Despite being told by prosecutors and the presiding judge that he’d serve his sentence in Loretto’s Federal Work Camp, Kiriakou says he has been held at the main facility because the Bureau of Prisons deemed him a “threat to the public safety.”

My cell is more like a cubicle made out of concrete block. Built to hold four men, mine holds six. Most others hold eight,” he writes.

Kiriakou says he volunteered to teach fellow prisoners as part of Loretto’s GED program, but his counselor dismissed his request. He now works as a janitor in the prison’s chapel and makes just over five dollars a month.

In regards to the other inmates, Kiriakou says he’s been largely accepted into the prison.

My reputation preceded me, and a rumor got started that I was a CIA hitman. The Aryans whispered that I was a ‘Muslim hunter,’ but the Muslims, on the strength of my Arabic language skills and a well-timed statement of support from Louis Farrakhan have lauded me as a champion of Muslim human rights. Meanwhile, the Italians have taken a liking to me because I’m patriotic, as they are, and I have a visceral dislike of the FBI, which they do as well. I have good relations with the blacks because I’ve helped several of them write communication appeals or letters to judges and I don’t charge anything for it. And the Hispanics respect me because my cellmates, who represent a myriad of Latin drug gangs, have told them to. So far, so good,” he writes.

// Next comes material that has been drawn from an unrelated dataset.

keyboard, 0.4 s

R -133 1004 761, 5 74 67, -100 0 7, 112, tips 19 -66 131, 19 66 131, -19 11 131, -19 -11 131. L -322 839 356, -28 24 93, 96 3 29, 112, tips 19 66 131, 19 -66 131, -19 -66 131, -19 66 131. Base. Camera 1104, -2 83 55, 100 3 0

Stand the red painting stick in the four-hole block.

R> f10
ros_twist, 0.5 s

Elsewhere, Kiriakou says that Loretto’s Special Investigative Service, “the prison version of every police department’s detective bureau,” tried to convince him that a fellow inmate, allegedly the uncle of an accused terrorist, was told to kill him.

But the more I thought about it, the more this made no sense. Why would the uncle of the Times Square bomber be in a low-security prison?” he writes.

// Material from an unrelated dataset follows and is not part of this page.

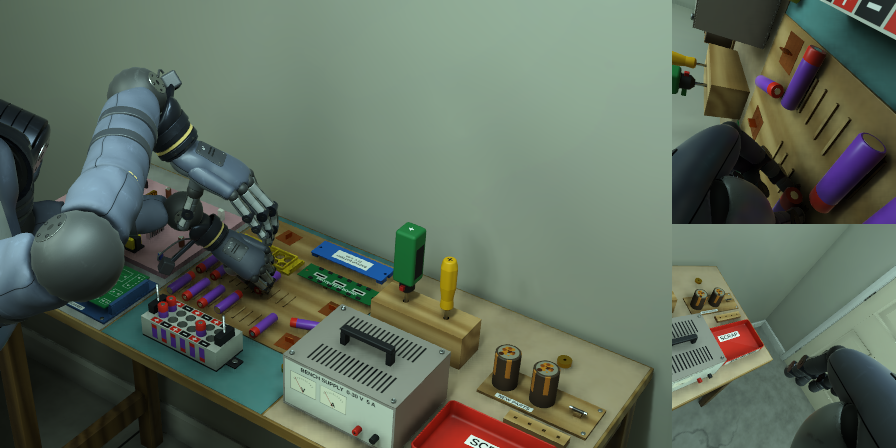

In the meantime, SIS told him that I had made a call to Washington after we met, and that I had been instructed to kill him! We both laughed at the ham-handedness by which SIS tried to get us to attack each other. If we had, we could have spent the rest of our sentences in the SHU – solitary. Instead, we’re friendly, we exchange greetings in Arabic and English, and we chat,” he says.

He also says that his cell was ransacked by prison officials in a shake-down after correcting a guard who mispronounced his name.

Lesson learned: [Corrections officers] can treat us like subhumans but we have to show them faux respect even when it’s not earned,” he says.

Kiriakou is expected to finish his sentence in August 2015. Before going to Loretto, he said at an event in Washington, “I never tortured anybody, but I’m heading to prison while the torturers and the lawyers who papered over it and the people who deceived it and the men who destroyed the proof of it–the tapes– will never face justice.”

In 2012, Kiriakou was indicted on one count of violating the Intelligence Identities Protection Act, three counts of violating the Espionage Act, and one count of making false statements. He pleaded to the IIPA violation last October, prompting then-CIA director David Petraeus to hail the conviction.

This case yielded the first IIPA successful prosecution in 27 years, and it marks an important victory for our Agency, for our Intelligence Community, and for our country,” Petraeus said. “Oaths do matter, and there are indeed consequences for those who believe they are above the laws.” Petraeus resigned two months later after it was revealed that he had an extramarital affair with his biographer.